In raising this point, the PUC, as GTT’s regulator under the 1990 Agreement, was keen to note that it does not have the practicability to regulate transactions with affiliates that may involve the examination of their books and records, and which can be very critical in tracing the bona fides of an affiliated transaction.
It also noted that since the subsidiary does not come under its jurisdiction/purview, it is therefore impossible for the PUC to review/examine the books, account papers or records kept by them (the subsidiary).
Significantly, the 2015 Order states, “The Commission in monitoring the operations of Utility Companies under our purview has long held the view that GT&T appears to inflate the cost of its capital acquisitions.

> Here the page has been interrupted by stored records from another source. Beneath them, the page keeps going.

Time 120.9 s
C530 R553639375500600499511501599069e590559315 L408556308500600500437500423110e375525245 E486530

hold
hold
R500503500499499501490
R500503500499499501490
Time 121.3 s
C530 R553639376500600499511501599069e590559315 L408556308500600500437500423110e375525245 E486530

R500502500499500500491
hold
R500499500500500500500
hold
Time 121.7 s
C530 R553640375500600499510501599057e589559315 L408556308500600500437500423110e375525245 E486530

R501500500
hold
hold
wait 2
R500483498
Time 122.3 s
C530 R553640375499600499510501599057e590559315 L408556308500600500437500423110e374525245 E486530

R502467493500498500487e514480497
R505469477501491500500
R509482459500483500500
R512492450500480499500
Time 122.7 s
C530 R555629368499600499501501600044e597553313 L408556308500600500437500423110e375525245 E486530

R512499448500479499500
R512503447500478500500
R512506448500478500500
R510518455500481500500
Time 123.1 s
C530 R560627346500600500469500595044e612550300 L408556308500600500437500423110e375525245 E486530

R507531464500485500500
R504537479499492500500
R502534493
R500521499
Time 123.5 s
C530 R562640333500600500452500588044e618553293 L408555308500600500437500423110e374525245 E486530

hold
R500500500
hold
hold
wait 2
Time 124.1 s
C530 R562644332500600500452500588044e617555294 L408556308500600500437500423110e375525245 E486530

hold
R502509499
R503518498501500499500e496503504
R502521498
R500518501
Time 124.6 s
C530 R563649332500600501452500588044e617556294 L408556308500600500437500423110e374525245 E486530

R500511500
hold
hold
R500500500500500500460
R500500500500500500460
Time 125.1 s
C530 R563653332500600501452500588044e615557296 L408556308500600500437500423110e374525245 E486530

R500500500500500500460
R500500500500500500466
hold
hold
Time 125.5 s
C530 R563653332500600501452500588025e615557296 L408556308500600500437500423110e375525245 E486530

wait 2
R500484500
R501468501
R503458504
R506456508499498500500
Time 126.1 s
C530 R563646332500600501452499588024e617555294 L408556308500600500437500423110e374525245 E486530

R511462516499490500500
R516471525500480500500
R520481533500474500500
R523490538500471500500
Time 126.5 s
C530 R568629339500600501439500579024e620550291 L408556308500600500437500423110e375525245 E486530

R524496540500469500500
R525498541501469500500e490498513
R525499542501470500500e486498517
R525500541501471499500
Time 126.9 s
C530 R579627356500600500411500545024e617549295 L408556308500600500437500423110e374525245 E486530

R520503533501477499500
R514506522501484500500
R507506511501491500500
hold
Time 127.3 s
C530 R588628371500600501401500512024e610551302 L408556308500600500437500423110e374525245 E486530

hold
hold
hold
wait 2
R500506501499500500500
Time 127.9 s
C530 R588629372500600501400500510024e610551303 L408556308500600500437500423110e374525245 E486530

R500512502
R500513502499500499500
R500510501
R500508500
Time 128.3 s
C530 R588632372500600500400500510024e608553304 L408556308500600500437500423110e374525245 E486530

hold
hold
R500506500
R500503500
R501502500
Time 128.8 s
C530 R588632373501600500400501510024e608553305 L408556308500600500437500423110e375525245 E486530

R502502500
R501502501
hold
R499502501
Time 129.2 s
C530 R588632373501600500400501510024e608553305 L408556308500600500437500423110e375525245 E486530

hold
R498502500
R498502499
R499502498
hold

“This will increase the asset base of the Company resulting in higher profits to which it is not entitled. If this is so then the depreciation figures stated in the financial statement would be overstated.”
The 2015 Order continues, “We are also concerned about the valuation of the Company’s assets and its reluctance to respond to our requests for the acquisition costs of assets for specific periods.
“We also have a difficulty reconciling the company’s test year data and investigations must be conducted seeking explanations on the computation of property, plant and equipment, and working capital.”
These points become noteworthy when one considers GTT’s continual complaint that it is “overtaxed” at a rate of 45% –even though it fails to provide detailed accounting to its regulator (the PUC) through mechanisms such as conflating revenues for regulated and unregulated services which shroud a true assessment of the company’s actual rate of returns on investments under its licence; using an offshore company to hide investments; and bypassing the PUC for permissions to operate by claiming that services are outside of the ambit of its regulation.
In view of the doubts relating to the true value of GTT’s asset base, and the accompanying issues in relation to determining its real, effective tax rate, the PUC, in its 2015 Order, said it may consider having an investigation carried out in this regard.
This would indeed be helpful, prior to liberalization and the settlement of GTT’s outstanding US$44 million tax claim to the Guyana Revenue Authority (GRA), to ensure that the Guyanese treasury is not further deprived of revenues, apart from the already considerable tax concessions GTT enjoys under the 1990 Purchase Agreement, and the additional benefits post-liberalization it is seeking in its negotiations with the government.